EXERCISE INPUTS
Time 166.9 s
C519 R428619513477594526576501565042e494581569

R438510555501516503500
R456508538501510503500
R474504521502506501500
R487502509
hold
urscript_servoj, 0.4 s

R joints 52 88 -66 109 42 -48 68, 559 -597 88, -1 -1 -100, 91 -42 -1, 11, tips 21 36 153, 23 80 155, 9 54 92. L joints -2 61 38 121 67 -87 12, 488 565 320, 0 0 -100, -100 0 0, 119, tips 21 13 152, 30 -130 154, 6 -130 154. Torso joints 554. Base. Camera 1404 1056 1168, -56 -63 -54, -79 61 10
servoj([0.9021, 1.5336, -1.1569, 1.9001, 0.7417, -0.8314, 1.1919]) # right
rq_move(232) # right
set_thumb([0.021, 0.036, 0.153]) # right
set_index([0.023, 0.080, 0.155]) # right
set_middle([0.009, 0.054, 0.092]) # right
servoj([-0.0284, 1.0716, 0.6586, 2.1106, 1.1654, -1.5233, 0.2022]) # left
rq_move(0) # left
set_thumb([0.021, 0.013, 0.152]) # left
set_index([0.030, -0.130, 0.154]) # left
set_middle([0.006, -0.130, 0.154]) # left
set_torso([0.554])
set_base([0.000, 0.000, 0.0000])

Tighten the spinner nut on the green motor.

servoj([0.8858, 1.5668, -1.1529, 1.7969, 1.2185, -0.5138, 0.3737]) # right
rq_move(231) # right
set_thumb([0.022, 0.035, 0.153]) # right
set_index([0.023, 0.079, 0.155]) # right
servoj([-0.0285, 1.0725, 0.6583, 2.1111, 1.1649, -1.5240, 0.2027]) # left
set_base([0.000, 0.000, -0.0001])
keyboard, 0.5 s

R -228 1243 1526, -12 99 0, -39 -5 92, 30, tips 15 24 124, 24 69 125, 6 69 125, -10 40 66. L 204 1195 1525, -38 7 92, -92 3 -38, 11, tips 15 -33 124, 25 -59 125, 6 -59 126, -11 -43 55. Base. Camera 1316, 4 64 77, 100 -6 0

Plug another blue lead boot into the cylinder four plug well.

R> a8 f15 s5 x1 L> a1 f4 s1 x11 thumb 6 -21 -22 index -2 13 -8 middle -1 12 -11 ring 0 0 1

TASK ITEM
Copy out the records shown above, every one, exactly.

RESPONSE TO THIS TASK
Time 166.9 s
C519 R428619513477594526576501565042e494581569

R438510555501516503500
R456508538501510503500
R474504521502506501500
R487502509
hold
urscript_servoj, 0.4 s

R joints 52 88 -66 109 42 -48 68, 559 -597 88, -1 -1 -100, 91 -42 -1, 11, tips 21 36 153, 23 80 155, 9 54 92. L joints -2 61 38 121 67 -87 12, 488 565 320, 0 0 -100, -100 0 0, 119, tips 21 13 152, 30 -130 154, 6 -130 154. Torso joints 554. Base. Camera 1404 1056 1168, -56 -63 -54, -79 61 10
servoj([0.9021, 1.5336, -1.1569, 1.9001, 0.7417, -0.8314, 1.1919]) # right
rq_move(232) # right
set_thumb([0.021, 0.036, 0.153]) # right
set_index([0.023, 0.080, 0.155]) # right
set_middle([0.009, 0.054, 0.092]) # right
servoj([-0.0284, 1.0716, 0.6586, 2.1106, 1.1654, -1.5233, 0.2022]) # left
rq_move(0) # left
set_thumb([0.021, 0.013, 0.152]) # left
set_index([0.030, -0.130, 0.154]) # left
set_middle([0.006, -0.130, 0.154]) # left
set_torso([0.554])
set_base([0.000, 0.000, 0.0000])

Tighten the spinner nut on the green motor.

servoj([0.8858, 1.5668, -1.1529, 1.7969, 1.2185, -0.5138, 0.3737]) # right
rq_move(231) # right
set_thumb([0.022, 0.035, 0.153]) # right
set_index([0.023, 0.079, 0.155]) # right
servoj([-0.0285, 1.0725, 0.6583, 2.1111, 1.1649, -1.5240, 0.2027]) # left
set_base([0.000, 0.000, -0.0001])
keyboard, 0.5 s

R -228 1243 1526, -12 99 0, -39 -5 92, 30, tips 15 24 124, 24 69 125, 6 69 125, -10 40 66. L 204 1195 1525, -38 7 92, -92 3 -38, 11, tips 15 -33 124, 25 -59 125, 6 -59 126, -11 -43 55. Base. Camera 1316, 4 64 77, 100 -6 0

Plug another blue lead boot into the cylinder four plug well.

R> a8 f15 s5 x1 L> a1 f4 s1 x11 thumb 6 -21 -22 index -2 13 -8 middle -1 12 -11 ring 0 0 1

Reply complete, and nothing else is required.